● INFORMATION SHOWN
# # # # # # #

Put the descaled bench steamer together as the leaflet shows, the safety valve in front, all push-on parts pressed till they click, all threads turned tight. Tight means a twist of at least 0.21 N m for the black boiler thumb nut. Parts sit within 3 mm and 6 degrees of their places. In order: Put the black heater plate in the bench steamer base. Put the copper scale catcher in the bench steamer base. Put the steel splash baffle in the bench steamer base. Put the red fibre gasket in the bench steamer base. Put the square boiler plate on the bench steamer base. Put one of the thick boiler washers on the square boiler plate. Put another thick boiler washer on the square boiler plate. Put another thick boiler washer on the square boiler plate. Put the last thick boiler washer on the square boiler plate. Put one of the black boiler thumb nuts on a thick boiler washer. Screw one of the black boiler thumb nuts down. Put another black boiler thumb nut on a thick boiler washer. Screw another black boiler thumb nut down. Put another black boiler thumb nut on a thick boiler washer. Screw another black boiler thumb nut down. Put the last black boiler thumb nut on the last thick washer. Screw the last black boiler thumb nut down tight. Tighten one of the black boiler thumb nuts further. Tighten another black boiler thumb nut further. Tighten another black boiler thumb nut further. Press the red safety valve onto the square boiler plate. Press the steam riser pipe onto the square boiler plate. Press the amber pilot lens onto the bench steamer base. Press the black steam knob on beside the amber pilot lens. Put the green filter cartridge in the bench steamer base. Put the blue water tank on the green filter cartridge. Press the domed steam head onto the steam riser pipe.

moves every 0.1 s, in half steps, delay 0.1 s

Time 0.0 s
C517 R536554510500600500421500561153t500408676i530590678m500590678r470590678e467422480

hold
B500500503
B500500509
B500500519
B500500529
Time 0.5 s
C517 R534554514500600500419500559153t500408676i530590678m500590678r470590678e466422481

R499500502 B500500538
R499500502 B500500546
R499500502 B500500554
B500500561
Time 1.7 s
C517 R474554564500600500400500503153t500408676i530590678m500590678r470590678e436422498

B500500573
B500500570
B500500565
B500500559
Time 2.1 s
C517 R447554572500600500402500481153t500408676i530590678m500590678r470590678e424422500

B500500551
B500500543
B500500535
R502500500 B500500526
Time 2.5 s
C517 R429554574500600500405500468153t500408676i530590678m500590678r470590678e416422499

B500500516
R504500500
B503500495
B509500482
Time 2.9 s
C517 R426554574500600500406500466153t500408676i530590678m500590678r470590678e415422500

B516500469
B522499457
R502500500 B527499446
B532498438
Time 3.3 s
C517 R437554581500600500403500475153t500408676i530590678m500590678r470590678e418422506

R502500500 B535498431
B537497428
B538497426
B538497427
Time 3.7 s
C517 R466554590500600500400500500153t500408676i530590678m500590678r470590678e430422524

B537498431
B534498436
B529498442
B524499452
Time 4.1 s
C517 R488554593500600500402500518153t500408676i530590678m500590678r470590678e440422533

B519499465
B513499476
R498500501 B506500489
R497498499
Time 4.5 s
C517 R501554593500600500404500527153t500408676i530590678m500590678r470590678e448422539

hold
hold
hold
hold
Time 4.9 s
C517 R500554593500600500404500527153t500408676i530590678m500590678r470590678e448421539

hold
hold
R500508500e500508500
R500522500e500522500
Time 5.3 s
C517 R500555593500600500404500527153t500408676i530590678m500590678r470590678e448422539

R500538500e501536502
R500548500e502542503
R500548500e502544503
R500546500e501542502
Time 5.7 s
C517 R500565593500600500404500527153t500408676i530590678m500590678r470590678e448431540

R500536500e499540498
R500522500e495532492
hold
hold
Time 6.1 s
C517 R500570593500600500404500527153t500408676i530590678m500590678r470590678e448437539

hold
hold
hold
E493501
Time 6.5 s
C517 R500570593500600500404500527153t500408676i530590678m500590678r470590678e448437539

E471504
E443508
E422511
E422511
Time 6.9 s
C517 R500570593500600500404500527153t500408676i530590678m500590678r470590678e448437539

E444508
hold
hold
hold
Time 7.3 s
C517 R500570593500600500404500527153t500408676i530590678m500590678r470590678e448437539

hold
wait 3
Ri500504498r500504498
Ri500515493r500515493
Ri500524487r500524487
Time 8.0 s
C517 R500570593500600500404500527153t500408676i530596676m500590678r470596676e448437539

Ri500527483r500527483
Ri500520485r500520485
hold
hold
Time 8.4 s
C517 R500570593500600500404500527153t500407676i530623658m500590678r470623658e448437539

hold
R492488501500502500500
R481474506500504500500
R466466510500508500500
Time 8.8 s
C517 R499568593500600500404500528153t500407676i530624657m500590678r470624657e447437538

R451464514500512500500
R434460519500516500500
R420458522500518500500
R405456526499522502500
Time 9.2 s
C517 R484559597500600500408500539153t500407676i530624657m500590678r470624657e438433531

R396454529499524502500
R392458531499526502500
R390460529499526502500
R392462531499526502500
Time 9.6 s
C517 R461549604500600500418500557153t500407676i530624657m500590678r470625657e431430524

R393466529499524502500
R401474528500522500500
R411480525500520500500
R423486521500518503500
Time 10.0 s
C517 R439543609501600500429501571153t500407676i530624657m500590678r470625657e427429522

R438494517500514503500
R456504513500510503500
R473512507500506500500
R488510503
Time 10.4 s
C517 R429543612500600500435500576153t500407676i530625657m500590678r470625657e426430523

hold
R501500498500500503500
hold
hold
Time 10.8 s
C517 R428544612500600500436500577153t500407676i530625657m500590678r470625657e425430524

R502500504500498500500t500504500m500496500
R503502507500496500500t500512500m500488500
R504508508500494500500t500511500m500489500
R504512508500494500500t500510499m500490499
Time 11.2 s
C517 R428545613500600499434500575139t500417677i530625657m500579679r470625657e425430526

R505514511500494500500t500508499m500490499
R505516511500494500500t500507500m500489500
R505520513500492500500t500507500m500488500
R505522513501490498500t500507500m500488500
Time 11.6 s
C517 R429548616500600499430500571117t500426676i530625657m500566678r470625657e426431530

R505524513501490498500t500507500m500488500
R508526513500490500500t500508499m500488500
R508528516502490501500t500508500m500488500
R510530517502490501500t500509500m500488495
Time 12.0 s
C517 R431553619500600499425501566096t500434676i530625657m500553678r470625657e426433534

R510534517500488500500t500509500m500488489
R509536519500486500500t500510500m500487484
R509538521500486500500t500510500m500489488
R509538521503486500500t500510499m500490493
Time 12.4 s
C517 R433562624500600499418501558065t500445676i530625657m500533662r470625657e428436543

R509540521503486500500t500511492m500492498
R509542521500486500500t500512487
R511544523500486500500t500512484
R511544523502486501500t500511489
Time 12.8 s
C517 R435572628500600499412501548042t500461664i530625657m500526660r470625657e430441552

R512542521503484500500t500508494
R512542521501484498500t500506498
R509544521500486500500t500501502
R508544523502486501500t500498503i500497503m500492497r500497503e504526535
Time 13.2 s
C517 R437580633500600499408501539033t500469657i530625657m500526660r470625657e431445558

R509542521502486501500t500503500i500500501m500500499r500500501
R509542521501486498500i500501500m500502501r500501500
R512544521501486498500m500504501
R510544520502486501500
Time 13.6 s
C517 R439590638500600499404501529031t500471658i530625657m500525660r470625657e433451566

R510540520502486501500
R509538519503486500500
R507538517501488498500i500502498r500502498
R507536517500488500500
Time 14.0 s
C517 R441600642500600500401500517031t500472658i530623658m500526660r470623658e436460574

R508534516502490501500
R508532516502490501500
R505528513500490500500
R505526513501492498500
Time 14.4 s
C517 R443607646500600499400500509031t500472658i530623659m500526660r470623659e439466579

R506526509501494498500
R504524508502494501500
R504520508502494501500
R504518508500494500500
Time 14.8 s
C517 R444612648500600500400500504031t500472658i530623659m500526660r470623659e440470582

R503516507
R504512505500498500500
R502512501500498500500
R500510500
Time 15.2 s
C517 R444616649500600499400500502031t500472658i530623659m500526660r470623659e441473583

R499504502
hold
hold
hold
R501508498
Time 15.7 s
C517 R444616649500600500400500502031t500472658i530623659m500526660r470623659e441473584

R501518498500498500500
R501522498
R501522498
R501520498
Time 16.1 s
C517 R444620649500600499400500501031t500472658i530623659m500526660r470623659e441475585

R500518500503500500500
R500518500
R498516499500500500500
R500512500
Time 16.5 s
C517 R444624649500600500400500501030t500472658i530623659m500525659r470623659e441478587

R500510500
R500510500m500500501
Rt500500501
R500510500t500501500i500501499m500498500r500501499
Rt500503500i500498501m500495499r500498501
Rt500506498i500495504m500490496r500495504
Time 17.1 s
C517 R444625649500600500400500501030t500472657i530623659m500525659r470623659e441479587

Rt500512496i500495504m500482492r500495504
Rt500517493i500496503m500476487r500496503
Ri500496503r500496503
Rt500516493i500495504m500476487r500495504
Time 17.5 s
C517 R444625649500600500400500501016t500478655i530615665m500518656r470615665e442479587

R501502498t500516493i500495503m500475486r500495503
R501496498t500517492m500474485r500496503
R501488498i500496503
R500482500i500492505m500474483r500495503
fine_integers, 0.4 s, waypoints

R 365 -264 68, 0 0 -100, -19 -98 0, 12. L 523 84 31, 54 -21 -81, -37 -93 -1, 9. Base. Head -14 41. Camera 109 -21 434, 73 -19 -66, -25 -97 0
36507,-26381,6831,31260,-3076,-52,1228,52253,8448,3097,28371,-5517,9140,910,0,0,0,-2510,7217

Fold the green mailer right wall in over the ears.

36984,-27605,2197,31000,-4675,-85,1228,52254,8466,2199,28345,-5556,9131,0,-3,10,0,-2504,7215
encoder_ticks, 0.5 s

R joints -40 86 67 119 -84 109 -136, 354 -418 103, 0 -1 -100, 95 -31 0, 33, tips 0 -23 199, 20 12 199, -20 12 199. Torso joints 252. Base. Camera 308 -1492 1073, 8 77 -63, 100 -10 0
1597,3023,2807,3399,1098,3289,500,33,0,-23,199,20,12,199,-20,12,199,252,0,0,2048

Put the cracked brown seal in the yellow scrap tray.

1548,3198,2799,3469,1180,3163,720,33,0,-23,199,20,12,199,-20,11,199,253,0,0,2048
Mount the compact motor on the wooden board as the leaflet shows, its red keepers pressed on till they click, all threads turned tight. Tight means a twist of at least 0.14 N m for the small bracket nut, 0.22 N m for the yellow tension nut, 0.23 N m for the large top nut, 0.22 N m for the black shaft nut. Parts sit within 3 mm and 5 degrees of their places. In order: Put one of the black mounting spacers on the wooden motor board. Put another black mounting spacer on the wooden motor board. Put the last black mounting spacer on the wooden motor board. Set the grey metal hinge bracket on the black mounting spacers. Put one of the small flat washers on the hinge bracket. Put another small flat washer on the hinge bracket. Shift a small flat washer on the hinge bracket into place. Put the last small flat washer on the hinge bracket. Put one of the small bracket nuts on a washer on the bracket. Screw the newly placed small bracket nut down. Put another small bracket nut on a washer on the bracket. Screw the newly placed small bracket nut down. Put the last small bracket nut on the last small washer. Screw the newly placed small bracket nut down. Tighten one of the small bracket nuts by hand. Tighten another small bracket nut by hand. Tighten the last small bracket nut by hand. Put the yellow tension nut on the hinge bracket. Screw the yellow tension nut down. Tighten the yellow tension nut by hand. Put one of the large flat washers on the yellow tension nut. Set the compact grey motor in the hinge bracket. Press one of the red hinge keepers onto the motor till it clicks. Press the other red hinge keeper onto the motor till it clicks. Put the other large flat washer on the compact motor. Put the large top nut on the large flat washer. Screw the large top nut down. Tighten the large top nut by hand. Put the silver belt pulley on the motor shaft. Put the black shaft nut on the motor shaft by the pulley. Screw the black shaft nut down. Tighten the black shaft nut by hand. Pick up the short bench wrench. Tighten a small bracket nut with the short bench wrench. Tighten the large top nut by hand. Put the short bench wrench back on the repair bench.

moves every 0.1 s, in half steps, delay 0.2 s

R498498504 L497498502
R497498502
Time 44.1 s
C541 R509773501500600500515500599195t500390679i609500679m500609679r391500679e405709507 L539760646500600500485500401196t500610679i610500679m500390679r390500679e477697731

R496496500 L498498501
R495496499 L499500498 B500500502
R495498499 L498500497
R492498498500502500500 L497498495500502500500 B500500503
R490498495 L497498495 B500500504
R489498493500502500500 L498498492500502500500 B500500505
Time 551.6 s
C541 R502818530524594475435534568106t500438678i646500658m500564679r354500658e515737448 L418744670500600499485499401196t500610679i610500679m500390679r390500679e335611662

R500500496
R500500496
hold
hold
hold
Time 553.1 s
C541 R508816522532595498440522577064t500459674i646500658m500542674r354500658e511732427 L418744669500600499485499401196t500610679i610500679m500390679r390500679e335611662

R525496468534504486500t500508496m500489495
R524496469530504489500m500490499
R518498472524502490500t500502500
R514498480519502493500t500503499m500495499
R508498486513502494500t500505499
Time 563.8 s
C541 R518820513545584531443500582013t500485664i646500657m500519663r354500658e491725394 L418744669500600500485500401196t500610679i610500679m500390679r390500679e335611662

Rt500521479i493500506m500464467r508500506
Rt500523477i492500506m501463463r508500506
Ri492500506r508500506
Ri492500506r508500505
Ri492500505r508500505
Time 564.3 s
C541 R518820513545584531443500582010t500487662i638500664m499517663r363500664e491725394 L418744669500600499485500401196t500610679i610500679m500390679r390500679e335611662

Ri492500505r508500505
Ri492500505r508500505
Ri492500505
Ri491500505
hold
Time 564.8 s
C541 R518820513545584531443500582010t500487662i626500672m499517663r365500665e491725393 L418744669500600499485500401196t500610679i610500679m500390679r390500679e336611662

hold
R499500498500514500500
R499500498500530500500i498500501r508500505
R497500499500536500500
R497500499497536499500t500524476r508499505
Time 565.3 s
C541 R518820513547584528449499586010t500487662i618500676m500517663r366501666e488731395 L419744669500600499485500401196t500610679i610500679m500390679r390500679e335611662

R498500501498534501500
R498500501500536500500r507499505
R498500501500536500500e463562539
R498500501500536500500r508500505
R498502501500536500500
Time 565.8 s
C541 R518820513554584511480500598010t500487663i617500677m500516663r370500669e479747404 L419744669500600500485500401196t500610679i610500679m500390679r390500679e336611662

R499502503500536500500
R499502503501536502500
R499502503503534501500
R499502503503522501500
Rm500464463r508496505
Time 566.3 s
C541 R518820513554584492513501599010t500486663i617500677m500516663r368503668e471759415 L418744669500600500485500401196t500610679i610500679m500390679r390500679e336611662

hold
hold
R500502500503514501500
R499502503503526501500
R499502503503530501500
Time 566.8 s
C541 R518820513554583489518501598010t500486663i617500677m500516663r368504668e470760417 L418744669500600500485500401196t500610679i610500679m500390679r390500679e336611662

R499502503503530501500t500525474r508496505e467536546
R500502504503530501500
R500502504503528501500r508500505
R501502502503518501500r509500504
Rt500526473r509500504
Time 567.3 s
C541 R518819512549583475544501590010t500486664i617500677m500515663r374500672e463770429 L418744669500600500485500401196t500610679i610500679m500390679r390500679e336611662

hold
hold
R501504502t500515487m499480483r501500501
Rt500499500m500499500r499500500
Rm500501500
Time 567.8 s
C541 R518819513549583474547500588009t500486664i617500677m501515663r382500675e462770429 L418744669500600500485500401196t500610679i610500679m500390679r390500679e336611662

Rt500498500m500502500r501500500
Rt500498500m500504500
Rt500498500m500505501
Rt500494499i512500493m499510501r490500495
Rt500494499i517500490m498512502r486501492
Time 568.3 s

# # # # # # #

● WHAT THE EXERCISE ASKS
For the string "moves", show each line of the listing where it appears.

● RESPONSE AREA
moves every 0.1 s, in half steps, delay 0.1 s
moves every 0.1 s, in half steps, delay 0.2 s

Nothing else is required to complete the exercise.